Govt provides immediate relief, but demand boosters missing
The second instalment of the government’s relief package to address the effects of the Covid-19 pandemic broadly stuck to the principles that governed the previous day’s instalment. New spending to boost demand, which many have been calling for, have been avoided in large part. The package extends a lot of existing schemes, with a clear focus on liquidity and credit availability for the vulnerable sections, especially migrant labourers, small and marginal farmers, and the poor. The most effective new intervention will obviously be the decision to make available free foodgrain and pulses for two months to even those migrant workers who are not covered under central or state food distribution systems. The measure, costing Rs 3,500 crore, addresses one of the biggest gaps in ensuring food supplies as a lot of people who migrate to cities for work do not have public distribution system cards in places where they work. Many would, however, argue this should have been done immediately after the lockdown, as suggested by a number of economists.
Union Finance Minister Nirmala Sitharaman said this should help 80 million migrant workers in need of assistance in various relief camps. While she pointed out that this number should not be seen as a reflection of the number of migrants, it was nevertheless a striking factoid about the number of those directly dislocated by the lockdown. It is now up to the state governments to ensure that they are as effective as possible in getting food to migrants. Ideally, it should be cooked food through the help of local bodies. The finance minister also talked about coming up with the “one nation, one ration card” scheme, which permits multiple people on a single ration card to withdraw their ration from different locations — so nobody is tied to a single location.
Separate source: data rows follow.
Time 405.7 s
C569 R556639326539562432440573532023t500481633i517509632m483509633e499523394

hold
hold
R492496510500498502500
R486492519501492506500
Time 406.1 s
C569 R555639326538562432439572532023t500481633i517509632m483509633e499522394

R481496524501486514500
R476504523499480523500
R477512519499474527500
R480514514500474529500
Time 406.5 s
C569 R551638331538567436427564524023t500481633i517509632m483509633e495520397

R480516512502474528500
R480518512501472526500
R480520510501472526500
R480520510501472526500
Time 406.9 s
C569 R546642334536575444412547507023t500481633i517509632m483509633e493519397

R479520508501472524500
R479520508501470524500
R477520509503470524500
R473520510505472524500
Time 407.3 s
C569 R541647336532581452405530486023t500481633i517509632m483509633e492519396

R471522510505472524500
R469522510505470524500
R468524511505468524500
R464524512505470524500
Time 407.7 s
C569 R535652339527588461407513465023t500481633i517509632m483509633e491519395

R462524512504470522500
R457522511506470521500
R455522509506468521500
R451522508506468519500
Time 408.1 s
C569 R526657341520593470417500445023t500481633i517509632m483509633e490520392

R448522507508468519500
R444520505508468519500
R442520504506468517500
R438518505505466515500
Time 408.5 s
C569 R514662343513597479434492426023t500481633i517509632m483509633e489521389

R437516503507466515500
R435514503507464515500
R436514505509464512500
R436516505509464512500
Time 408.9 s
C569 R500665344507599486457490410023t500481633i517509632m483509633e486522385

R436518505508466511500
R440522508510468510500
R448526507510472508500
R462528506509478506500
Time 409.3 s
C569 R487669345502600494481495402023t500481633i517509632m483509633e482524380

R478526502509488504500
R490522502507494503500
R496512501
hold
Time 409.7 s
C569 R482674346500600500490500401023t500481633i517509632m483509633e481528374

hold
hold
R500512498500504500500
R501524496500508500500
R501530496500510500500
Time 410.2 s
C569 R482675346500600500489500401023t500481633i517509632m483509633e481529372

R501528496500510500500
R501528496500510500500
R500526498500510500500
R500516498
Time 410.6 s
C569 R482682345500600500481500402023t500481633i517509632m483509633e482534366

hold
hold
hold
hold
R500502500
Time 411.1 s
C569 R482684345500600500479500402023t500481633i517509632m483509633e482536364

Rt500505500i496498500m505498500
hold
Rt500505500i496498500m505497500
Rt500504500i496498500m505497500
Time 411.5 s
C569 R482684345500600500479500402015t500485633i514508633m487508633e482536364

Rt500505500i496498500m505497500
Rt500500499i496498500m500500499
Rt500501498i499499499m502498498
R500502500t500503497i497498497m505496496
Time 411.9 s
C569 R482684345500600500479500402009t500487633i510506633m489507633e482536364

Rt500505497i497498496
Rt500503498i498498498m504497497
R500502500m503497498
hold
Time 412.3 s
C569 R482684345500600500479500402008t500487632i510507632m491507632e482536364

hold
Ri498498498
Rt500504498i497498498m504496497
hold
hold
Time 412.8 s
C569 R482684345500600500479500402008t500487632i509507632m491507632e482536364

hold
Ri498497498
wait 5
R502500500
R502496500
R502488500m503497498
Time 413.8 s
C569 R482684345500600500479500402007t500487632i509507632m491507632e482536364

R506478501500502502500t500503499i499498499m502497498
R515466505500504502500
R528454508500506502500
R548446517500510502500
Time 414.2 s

Though the timeline looks daunting, this is a vital technology-driven intervention, and the government expects to cover 83 per cent of all public distribution system beneficiaries by August this year and 100 per cent by March next year.
Other interventions will depend upon action from the banking sector. For example, street vendors will be able to borrow working capital of up to Rs 10,000 under a special credit facility scheme, which will be launched in a month. Formal finance will have to work hard to find a way to reach these individuals. Since identification of the beneficiaries is a major challenge in such schemes, the government has to ensure that the delivery of intended benefits is not limited by the implementation capacity of the state machinery. This cost, of Rs 1,500 crore, could easily have been increased at no great loss to the exchequer. Other extended schemes include an interest subvention for affordable housing, expanding the number of Kisan Credit Card holders, and the augmentation of National Bank for Agriculture and Rural Development resources so that the body can refinance agricultural lenders.
Some of these will take quite a while to work — as will the extension of the Pradhan Mantri Awas Yojana housing scheme to include incentives to build rental properties, which will also boost demand. The second instalment of the package should be seen more as providing interim relief combined with longer-term liquidity measures and as a compilation of survival measures.